- Born: Healy Ernst Baumgardner October 10, 1979 (age 46) Glen Dale, West Virginia
- Occupation: Political advisor

= Healy Baumgardner =

American political advisor (born 1979)

Healy Baumgardner (born 10 October 1979) is an American political advisor. She served as an advisor to Donald Trump's 2016 presidential campaign.

== Early life ==
Born in Glen Dale, West Virginia, Healy E. Baumgardner's family had ties to both Republican politics and the private sector.

== Career ==
Baumgardner served as a senior communications advisor and spokesperson for Donald Trump's 2016 presidential campaign.

Prior to her involvement with Trump’s campaign, she was the deputy communications director for Rudy Giuliani's 2008 presidential campaign. Giuliani withdrew from the race following the Florida primary.

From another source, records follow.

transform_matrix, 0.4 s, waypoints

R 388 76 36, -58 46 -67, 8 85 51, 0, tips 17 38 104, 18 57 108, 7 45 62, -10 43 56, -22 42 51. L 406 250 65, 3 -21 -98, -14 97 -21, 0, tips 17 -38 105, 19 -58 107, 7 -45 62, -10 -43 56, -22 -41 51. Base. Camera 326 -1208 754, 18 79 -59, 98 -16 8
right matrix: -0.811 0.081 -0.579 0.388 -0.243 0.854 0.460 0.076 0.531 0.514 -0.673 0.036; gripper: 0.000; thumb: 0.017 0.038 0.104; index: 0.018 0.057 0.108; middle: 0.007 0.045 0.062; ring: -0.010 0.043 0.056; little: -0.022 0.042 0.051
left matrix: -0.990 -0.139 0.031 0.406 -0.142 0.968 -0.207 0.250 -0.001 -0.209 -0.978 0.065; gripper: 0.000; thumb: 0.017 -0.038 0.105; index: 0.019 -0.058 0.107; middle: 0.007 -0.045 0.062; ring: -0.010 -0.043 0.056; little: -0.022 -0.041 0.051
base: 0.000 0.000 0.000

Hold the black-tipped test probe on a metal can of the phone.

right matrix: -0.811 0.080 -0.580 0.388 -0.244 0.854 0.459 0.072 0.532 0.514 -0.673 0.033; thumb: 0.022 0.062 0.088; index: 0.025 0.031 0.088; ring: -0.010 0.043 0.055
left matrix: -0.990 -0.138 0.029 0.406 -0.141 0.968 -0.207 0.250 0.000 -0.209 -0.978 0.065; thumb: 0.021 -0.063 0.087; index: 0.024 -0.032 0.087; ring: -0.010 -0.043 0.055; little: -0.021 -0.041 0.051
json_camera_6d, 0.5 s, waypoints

She also served as a spokesperson for the Department of Energy in George W. Bush's administration.

She later founded the lobbying firm 45 Energy Group. The group has collected $250,000 from the government of Malaysia to arrange meetings between officials and $425,000 from a foreign group seeking support for an Uzbekistan ethane/methane project. The latter project became a focal point in the President Donald Trump's impeachment inquiry. Businessman Lev Parnas had recruited Baumgardner and Rudy Giuliani to create the perception that Trump lent his support. Giuliani planned to visit Uzbekistan in May 2019, though the trip was later cancelled, with Baumgardner alleging that this was due to discovery of the project's ties to the Chinese government. As part of their inquiry into the Trump administration's dealings in Ukraine, the House Intelligence, Foreign Affairs, and Oversight and Reform Committees subpoenaed Giuliani for documents relating to the Uzbekistan project. Baumgardner stated that the 45 Group was acting legally and ethically, and criticized the investigation as a "witch hunt."

Baumgardner attended Donald Trump's 2020 Election Day party at the White House as a guest of Giuliani. On November 11, 2020, Bloomberg News reported that she had tested positive for COVID-19, as did several others who attended.